When a trustee gets legal advice, can the trustee shield from the trust beneficiaries the communications between the trustee and the lawyers? That’s a tough question. There are three options: yes, no, and it depends. Different jurisdictions have taken different approaches, but add Arizona to the list of jurisdictions that has decided “it depends.”
In In the Matter of The Kipnis Section 3.4 Trust, an Arizona appellate court adopted the “fiduciary exception” to the attorney-client privilege. In reaching this decision, the appellate court rejected the theory that the trust beneficiaries are the “real clients” of the lawyers, but instead found that the trustee’s duty to furnish information about the trust to its beneficiaries includes furnishing the trustee’s attorney-client communications.
To this point, Arizona had neither accepted nor rejected the applicability of the fiduciary exception in the trust context. With its adoption, this means that in Arizona, if a trustee seeks legal advice in its fiduciary capacity on matters of trust administration, the trustee is required to disclose those communications to the beneficiaries and, if there is one, the successor trustee. However, the attorney-client privilege still extends to legal advice sought by the trustee on matters not of trust administration, such as the seeking of legal advice related to the trustee’s own defense to potential liability.
This “fiduciary exception” is a topic very much in flux. Few jurisdictions have actually formally adopted it. Some have dealt with it by implication. And others have outright rejected it.
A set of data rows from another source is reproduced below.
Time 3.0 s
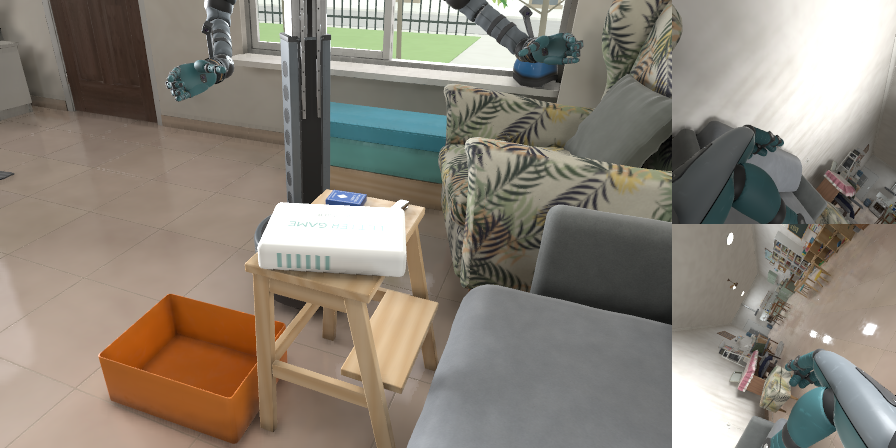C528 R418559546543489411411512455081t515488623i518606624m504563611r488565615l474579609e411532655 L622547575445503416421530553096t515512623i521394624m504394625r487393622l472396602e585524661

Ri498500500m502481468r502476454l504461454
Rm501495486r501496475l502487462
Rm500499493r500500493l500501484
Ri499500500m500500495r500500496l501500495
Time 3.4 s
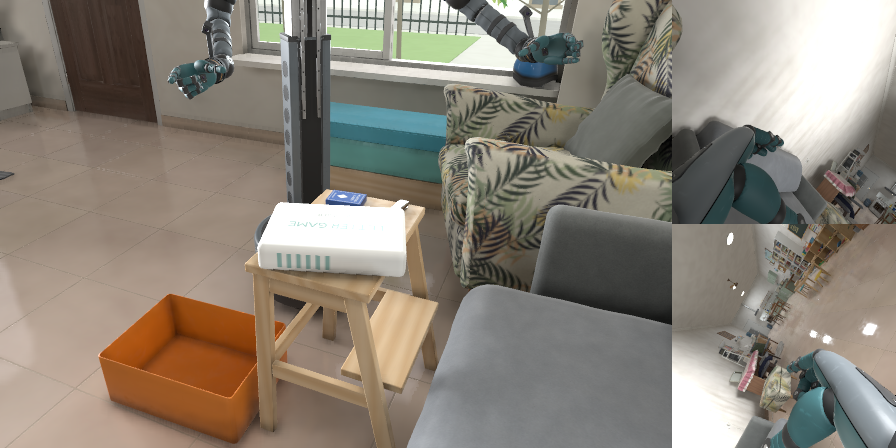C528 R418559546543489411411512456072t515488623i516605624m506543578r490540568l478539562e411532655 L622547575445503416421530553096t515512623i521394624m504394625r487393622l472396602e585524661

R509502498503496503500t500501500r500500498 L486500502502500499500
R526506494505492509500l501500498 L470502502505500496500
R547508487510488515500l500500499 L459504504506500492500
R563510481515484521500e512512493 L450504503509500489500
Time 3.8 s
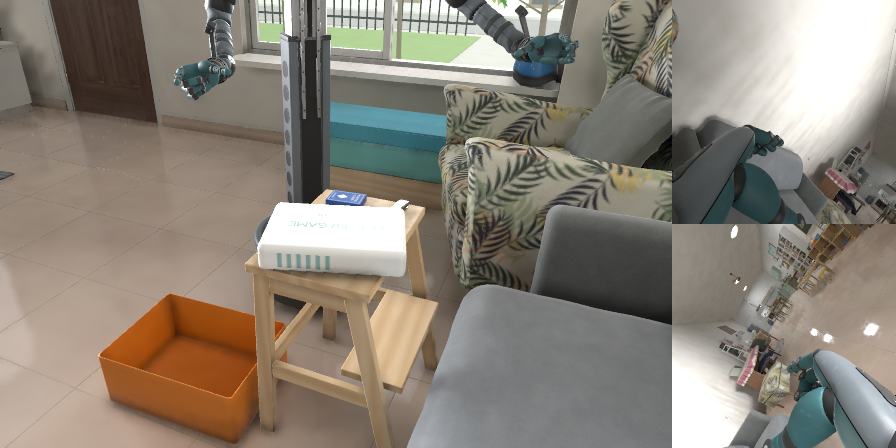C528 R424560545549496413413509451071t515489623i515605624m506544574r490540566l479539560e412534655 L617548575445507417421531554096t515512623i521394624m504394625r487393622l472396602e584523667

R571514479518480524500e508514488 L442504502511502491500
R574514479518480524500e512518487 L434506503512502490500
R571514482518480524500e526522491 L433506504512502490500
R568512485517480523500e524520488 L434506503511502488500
When a court considers whether it applies, a part of the inquiry is often whether the trustee used trust funds to pay the lawyers. If trust resources were used to pay the lawyers, the needle may start to move in the direction of the exception. However, there may be a lot of reasons why using trust funds to pay lawyers shouldn’t move that needle. For example, the trust instrument may allow broad use of trust resources to hire lawyers or statutory or common law may permit a trustee to charge its defense to the trust and reimburse the trust at the conclusion of the litigation if the trustee is not vindicated. So, it’s a gray area. Indeed, the Arizona appellate court specifically recognized that “[t]he question whether the trustee acted in a fiduciary capacity cannot be resolved simply by asking who paid for the advice” though it may be relevant. In fact, to order a trustee to disclose all attorney-client communications based solely on the fact that the trustee paid for them with trust funds is reversible error because a trust does not have an absolute right to information that it paid for.
The take away here for trustees is to be aware of the potential risk. If things start to turn sour with a beneficiary, the trustee should stop and consider the possible risk that some court may order communications between the trustee and its lawyers disclosed and consider taking steps to minimize that risk.